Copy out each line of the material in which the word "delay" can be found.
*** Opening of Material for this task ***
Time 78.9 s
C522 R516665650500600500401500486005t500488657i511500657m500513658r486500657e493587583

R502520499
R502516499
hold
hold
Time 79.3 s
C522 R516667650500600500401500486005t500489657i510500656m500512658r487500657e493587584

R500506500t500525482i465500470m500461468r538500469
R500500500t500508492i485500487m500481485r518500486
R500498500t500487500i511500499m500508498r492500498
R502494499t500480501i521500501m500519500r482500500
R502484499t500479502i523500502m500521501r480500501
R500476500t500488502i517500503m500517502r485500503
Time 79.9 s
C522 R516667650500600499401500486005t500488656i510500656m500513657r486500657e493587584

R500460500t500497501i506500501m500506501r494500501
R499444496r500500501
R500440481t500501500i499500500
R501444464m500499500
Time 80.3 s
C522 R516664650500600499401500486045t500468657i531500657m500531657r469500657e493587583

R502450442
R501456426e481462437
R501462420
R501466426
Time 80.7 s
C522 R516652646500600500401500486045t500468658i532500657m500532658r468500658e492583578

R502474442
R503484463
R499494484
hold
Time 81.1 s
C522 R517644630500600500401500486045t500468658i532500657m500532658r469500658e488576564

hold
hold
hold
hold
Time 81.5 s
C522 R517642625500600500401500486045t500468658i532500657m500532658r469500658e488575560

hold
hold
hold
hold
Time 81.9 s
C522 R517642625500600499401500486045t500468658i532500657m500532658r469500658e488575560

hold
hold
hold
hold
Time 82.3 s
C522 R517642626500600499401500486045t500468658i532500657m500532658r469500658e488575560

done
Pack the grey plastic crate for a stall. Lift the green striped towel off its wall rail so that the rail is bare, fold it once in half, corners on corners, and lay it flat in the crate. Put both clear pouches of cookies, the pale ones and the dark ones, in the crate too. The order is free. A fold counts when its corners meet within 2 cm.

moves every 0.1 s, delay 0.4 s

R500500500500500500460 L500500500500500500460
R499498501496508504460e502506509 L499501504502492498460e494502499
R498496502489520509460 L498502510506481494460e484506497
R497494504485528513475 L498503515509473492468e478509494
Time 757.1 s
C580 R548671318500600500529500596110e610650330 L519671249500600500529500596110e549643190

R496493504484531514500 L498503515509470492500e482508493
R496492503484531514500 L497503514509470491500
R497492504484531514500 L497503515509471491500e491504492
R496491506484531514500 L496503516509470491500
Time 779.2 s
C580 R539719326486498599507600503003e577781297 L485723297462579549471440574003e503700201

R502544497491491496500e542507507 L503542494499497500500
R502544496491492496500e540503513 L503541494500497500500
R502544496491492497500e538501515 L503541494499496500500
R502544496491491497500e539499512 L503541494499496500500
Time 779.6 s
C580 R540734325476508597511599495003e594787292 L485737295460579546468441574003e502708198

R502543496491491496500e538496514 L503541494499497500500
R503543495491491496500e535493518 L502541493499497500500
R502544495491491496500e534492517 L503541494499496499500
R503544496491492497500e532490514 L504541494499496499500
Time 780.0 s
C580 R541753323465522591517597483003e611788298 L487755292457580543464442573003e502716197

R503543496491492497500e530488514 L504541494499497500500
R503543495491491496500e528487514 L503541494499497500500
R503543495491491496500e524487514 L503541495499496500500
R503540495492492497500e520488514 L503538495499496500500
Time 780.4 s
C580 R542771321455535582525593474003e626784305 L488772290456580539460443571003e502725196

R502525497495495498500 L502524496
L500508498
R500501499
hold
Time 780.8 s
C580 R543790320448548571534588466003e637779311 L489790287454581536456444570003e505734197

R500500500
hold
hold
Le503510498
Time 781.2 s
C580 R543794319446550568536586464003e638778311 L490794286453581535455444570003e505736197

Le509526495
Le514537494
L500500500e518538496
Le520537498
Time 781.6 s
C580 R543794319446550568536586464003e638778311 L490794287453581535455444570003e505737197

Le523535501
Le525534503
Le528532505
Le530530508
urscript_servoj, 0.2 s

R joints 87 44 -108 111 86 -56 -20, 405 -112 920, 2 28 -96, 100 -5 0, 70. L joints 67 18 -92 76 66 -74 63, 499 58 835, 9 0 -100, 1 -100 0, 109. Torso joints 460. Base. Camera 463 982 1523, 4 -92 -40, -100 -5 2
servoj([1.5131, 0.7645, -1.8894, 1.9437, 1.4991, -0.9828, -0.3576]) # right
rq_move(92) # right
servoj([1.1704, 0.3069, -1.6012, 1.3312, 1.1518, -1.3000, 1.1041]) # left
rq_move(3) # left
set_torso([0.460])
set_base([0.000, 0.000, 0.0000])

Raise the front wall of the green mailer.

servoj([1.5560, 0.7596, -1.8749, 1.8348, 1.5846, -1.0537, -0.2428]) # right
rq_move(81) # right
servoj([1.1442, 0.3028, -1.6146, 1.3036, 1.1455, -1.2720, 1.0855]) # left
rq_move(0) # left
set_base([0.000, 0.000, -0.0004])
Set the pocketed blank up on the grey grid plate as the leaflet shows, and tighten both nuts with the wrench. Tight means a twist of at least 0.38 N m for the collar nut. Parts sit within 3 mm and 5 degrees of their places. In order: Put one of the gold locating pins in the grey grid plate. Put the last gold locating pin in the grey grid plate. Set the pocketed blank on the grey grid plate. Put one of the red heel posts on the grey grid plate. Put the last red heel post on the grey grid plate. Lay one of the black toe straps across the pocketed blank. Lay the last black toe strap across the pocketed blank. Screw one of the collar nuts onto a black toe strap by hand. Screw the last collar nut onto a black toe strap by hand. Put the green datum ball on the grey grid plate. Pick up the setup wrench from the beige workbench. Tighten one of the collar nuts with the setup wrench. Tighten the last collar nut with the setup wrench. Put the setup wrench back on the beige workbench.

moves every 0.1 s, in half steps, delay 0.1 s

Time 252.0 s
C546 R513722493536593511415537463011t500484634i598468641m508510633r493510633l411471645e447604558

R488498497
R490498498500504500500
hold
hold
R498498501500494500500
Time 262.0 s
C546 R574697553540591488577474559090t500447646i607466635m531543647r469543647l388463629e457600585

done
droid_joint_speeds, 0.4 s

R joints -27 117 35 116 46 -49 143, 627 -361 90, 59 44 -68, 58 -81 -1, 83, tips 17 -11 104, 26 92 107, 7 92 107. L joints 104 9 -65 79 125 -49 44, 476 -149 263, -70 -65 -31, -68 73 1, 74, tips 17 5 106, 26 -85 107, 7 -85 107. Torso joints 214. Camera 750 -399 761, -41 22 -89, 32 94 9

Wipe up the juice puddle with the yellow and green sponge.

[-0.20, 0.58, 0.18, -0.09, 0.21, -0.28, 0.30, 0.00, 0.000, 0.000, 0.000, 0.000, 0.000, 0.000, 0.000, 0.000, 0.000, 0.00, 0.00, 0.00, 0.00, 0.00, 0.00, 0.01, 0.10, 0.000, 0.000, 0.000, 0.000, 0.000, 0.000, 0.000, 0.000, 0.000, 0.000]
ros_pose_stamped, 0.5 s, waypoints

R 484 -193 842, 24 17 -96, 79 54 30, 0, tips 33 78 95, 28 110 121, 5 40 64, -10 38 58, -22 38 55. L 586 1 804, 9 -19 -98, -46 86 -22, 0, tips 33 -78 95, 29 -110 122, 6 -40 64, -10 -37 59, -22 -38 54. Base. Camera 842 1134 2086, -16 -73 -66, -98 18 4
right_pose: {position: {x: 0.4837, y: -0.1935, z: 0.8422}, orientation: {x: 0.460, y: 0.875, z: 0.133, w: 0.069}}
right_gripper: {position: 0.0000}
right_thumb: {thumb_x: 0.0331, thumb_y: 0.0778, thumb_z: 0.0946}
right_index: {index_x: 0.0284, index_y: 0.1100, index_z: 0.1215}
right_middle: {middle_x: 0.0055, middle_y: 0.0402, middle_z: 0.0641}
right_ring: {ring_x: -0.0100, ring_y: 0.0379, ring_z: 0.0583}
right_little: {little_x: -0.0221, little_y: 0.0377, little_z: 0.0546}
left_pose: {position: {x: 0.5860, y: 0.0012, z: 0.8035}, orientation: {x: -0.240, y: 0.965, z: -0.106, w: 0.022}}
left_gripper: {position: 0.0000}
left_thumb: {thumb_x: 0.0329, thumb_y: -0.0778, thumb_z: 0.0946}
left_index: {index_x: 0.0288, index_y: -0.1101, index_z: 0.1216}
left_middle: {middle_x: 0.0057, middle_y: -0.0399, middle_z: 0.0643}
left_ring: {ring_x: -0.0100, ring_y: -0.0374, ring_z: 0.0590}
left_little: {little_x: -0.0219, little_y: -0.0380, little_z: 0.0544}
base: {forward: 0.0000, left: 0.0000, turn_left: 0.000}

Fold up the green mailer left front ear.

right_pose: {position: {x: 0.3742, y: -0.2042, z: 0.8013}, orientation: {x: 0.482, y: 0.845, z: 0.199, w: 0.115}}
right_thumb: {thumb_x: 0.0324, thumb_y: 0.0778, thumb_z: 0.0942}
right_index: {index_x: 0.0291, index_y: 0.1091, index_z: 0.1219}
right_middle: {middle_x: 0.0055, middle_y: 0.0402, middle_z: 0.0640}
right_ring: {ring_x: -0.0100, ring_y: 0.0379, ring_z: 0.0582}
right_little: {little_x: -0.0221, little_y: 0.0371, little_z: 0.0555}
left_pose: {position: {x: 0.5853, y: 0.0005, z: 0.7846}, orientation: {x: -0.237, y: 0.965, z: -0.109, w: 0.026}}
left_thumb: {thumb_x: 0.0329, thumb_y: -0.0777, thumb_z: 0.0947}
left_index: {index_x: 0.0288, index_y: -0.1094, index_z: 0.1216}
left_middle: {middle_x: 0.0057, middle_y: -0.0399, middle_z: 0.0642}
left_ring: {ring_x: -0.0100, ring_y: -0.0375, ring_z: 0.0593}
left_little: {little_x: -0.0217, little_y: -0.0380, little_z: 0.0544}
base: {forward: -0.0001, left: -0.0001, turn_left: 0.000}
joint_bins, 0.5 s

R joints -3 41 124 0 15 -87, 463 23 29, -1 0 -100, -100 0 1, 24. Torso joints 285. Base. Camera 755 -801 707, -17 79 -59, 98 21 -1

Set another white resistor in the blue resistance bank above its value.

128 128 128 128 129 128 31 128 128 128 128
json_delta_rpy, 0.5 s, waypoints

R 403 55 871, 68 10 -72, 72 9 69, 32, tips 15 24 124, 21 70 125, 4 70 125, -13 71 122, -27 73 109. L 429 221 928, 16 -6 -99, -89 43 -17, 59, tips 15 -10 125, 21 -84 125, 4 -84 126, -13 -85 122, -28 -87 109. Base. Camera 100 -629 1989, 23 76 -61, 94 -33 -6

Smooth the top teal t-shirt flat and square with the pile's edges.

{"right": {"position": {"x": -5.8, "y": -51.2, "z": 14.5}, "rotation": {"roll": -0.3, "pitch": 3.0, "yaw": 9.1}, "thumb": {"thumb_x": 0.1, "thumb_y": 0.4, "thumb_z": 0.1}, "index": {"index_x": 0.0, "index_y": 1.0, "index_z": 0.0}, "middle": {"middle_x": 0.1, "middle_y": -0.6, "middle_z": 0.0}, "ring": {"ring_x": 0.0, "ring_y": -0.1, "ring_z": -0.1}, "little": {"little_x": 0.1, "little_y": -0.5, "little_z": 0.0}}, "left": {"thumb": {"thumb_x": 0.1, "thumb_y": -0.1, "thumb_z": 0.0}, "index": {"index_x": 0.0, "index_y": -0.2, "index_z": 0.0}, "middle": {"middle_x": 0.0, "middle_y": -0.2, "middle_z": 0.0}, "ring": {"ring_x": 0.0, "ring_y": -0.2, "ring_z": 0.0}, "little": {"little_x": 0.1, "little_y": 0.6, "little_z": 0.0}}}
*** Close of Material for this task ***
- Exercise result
moves every 0.1 s, delay 0.4 s
moves every 0.1 s, in half steps, delay 0.1 s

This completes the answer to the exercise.